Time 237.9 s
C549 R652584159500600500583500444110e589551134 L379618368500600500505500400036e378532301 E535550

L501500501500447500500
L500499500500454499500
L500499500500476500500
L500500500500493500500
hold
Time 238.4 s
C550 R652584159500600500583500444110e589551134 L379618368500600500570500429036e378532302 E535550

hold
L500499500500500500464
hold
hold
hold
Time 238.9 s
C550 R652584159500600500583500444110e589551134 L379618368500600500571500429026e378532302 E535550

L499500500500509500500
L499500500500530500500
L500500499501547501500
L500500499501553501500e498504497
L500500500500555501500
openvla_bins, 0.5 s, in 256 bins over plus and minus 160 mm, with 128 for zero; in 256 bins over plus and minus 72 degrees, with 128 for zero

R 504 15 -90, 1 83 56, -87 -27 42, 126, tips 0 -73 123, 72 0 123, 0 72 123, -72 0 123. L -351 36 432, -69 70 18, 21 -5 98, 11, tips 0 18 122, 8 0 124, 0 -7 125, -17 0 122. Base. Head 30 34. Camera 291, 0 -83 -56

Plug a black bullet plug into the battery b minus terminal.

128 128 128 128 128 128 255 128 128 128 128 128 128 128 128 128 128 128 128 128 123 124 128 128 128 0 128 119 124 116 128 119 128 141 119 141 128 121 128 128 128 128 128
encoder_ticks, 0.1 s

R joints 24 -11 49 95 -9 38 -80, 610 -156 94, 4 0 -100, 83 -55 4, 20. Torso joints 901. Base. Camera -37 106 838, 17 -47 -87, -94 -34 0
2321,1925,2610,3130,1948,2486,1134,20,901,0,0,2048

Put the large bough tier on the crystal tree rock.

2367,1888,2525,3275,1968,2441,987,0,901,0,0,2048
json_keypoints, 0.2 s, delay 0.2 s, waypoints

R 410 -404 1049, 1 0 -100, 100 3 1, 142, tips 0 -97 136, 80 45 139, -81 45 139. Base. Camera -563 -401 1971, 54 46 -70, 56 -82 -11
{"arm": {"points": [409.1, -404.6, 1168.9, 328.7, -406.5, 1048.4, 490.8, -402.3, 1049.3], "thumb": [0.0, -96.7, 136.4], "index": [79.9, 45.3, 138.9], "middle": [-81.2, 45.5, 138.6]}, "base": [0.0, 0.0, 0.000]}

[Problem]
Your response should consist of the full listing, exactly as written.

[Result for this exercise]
Time 237.9 s
C549 R652584159500600500583500444110e589551134 L379618368500600500505500400036e378532301 E535550

L501500501500447500500
L500499500500454499500
L500499500500476500500
L500500500500493500500
hold
Time 238.4 s
C550 R652584159500600500583500444110e589551134 L379618368500600500570500429036e378532302 E535550

hold
L500499500500500500464
hold
hold
hold
Time 238.9 s
C550 R652584159500600500583500444110e589551134 L379618368500600500571500429026e378532302 E535550

L499500500500509500500
L499500500500530500500
L500500499501547501500
L500500499501553501500e498504497
L500500500500555501500
openvla_bins, 0.5 s, in 256 bins over plus and minus 160 mm, with 128 for zero; in 256 bins over plus and minus 72 degrees, with 128 for zero

R 504 15 -90, 1 83 56, -87 -27 42, 126, tips 0 -73 123, 72 0 123, 0 72 123, -72 0 123. L -351 36 432, -69 70 18, 21 -5 98, 11, tips 0 18 122, 8 0 124, 0 -7 125, -17 0 122. Base. Head 30 34. Camera 291, 0 -83 -56

Plug a black bullet plug into the battery b minus terminal.

128 128 128 128 128 128 255 128 128 128 128 128 128 128 128 128 128 128 128 128 123 124 128 128 128 0 128 119 124 116 128 119 128 141 119 141 128 121 128 128 128 128 128
encoder_ticks, 0.1 s

R joints 24 -11 49 95 -9 38 -80, 610 -156 94, 4 0 -100, 83 -55 4, 20. Torso joints 901. Base. Camera -37 106 838, 17 -47 -87, -94 -34 0
2321,1925,2610,3130,1948,2486,1134,20,901,0,0,2048

Put the large bough tier on the crystal tree rock.

2367,1888,2525,3275,1968,2441,987,0,901,0,0,2048
json_keypoints, 0.2 s, delay 0.2 s, waypoints

R 410 -404 1049, 1 0 -100, 100 3 1, 142, tips 0 -97 136, 80 45 139, -81 45 139. Base. Camera -563 -401 1971, 54 46 -70, 56 -82 -11
{"arm": {"points": [409.1, -404.6, 1168.9, 328.7, -406.5, 1048.4, 490.8, -402.3, 1049.3], "thumb": [0.0, -96.7, 136.4], "index": [79.9, 45.3, 138.9], "middle": [-81.2, 45.5, 138.6]}, "base": [0.0, 0.0, 0.000]}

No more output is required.